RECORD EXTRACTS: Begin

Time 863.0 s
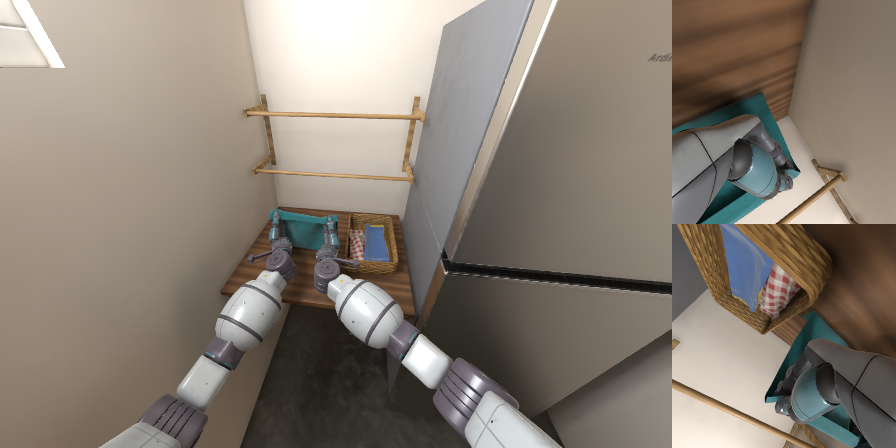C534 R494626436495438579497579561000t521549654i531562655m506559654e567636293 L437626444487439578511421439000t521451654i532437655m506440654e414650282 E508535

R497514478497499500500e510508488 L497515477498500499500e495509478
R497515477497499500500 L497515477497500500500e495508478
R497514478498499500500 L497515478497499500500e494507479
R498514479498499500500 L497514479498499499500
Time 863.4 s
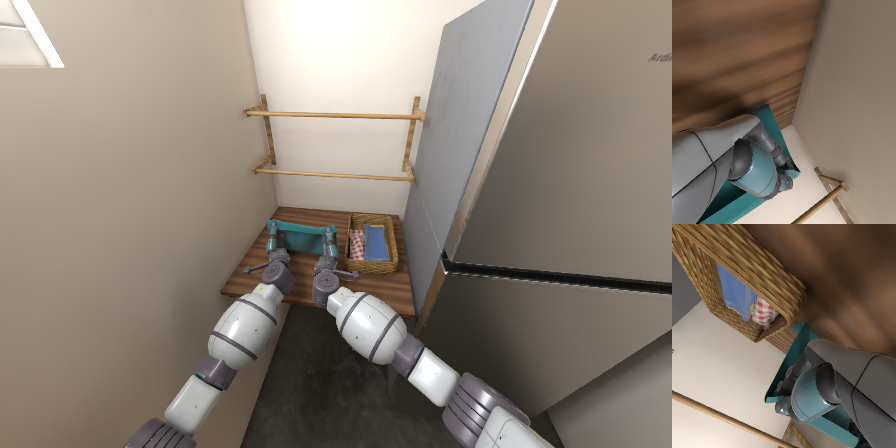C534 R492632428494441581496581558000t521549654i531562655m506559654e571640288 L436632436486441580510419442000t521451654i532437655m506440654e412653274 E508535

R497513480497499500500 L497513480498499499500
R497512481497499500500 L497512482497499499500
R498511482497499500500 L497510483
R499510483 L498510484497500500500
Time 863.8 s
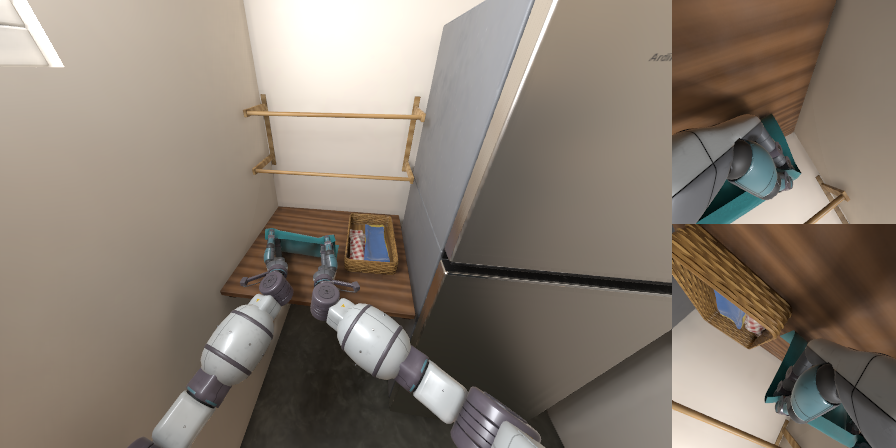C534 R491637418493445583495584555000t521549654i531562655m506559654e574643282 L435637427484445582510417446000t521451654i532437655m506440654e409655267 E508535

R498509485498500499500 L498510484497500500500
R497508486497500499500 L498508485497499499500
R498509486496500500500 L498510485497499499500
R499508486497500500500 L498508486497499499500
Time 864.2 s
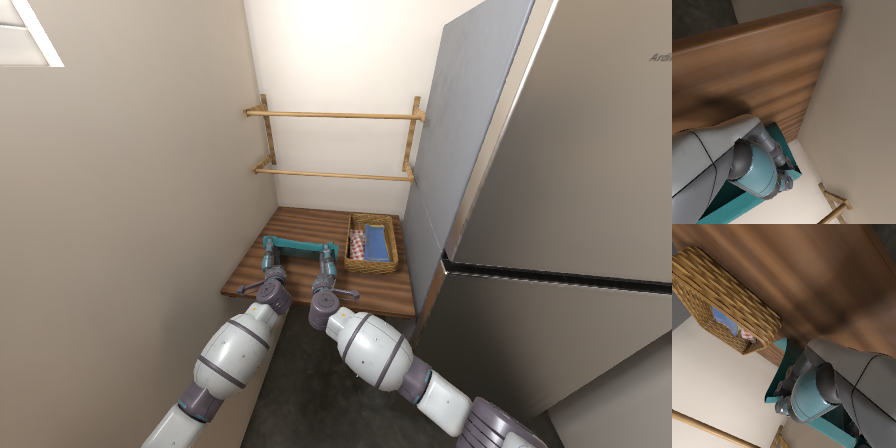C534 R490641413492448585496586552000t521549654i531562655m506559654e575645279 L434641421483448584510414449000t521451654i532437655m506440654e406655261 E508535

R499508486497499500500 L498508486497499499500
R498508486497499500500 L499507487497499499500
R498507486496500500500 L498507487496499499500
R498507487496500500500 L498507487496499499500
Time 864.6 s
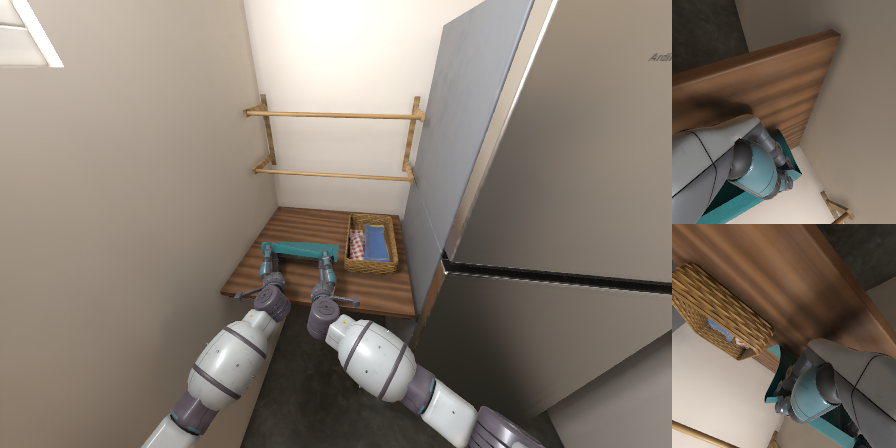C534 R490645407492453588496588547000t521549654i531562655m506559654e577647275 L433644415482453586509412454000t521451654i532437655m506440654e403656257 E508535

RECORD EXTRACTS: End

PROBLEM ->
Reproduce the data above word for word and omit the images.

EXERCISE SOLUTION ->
Time 863.0 s
C534 R494626436495438579497579561000t521549654i531562655m506559654e567636293 L437626444487439578511421439000t521451654i532437655m506440654e414650282 E508535

R497514478497499500500e510508488 L497515477498500499500e495509478
R497515477497499500500 L497515477497500500500e495508478
R497514478498499500500 L497515478497499500500e494507479
R498514479498499500500 L497514479498499499500
Time 863.4 s
C534 R492632428494441581496581558000t521549654i531562655m506559654e571640288 L436632436486441580510419442000t521451654i532437655m506440654e412653274 E508535

R497513480497499500500 L497513480498499499500
R497512481497499500500 L497512482497499499500
R498511482497499500500 L497510483
R499510483 L498510484497500500500
Time 863.8 s
C534 R491637418493445583495584555000t521549654i531562655m506559654e574643282 L435637427484445582510417446000t521451654i532437655m506440654e409655267 E508535

R498509485498500499500 L498510484497500500500
R497508486497500499500 L498508485497499499500
R498509486496500500500 L498510485497499499500
R499508486497500500500 L498508486497499499500
Time 864.2 s
C534 R490641413492448585496586552000t521549654i531562655m506559654e575645279 L434641421483448584510414449000t521451654i532437655m506440654e406655261 E508535

R499508486497499500500 L498508486497499499500
R498508486497499500500 L499507487497499499500
R498507486496500500500 L498507487496499499500
R498507487496500500500 L498507487496499499500
Time 864.6 s
C534 R490645407492453588496588547000t521549654i531562655m506559654e577647275 L433644415482453586509412454000t521451654i532437655m506440654e403656257 E508535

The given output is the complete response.